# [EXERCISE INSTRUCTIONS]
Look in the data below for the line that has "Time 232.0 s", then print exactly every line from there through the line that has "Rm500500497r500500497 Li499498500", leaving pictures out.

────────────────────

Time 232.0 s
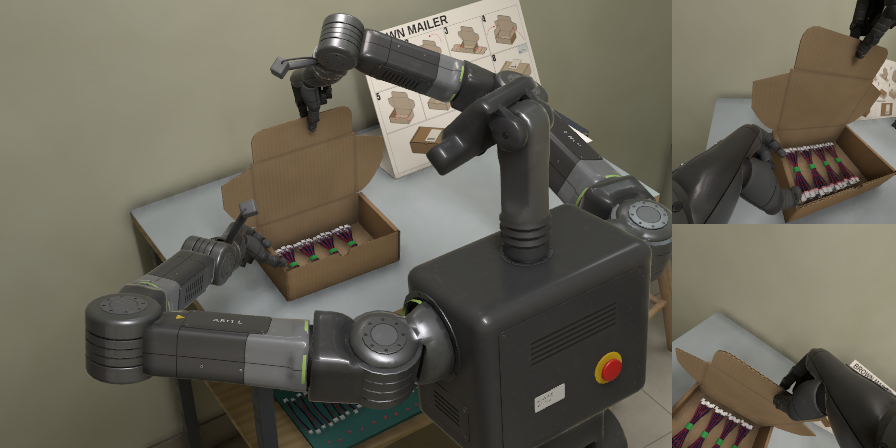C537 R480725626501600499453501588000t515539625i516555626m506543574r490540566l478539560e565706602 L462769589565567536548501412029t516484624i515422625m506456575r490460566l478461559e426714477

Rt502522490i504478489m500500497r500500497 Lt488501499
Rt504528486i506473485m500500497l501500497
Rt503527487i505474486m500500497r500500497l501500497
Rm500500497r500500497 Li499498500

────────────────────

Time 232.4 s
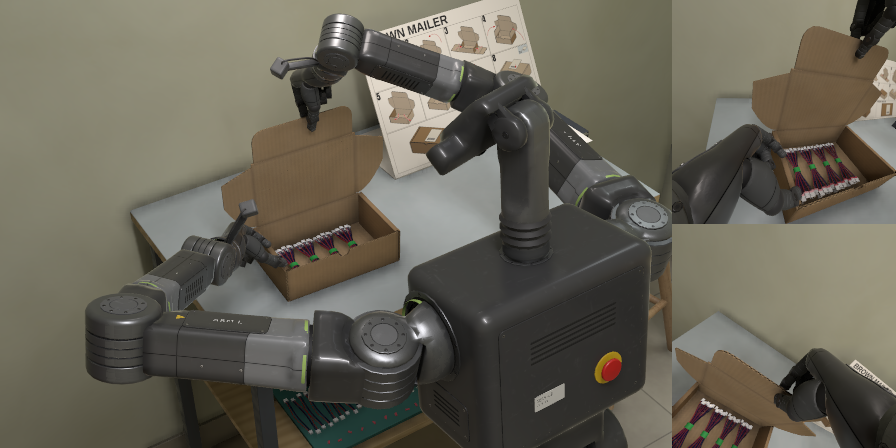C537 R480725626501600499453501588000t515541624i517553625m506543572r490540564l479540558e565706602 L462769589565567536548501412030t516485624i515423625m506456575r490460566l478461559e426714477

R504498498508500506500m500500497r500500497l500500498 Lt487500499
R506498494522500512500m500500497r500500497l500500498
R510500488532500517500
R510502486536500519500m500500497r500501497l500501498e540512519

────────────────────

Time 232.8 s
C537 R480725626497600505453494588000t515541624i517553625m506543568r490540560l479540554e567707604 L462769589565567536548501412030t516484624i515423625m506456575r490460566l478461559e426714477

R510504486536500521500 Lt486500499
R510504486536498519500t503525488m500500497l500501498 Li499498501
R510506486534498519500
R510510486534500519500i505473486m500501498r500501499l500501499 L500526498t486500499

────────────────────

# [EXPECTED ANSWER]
Time 232.0 s
C537 R480725626501600499453501588000t515539625i516555626m506543574r490540566l478539560e565706602 L462769589565567536548501412029t516484624i515422625m506456575r490460566l478461559e426714477

Rt502522490i504478489m500500497r500500497 Lt488501499
Rt504528486i506473485m500500497l501500497
Rt503527487i505474486m500500497r500500497l501500497
Rm500500497r500500497 Li499498500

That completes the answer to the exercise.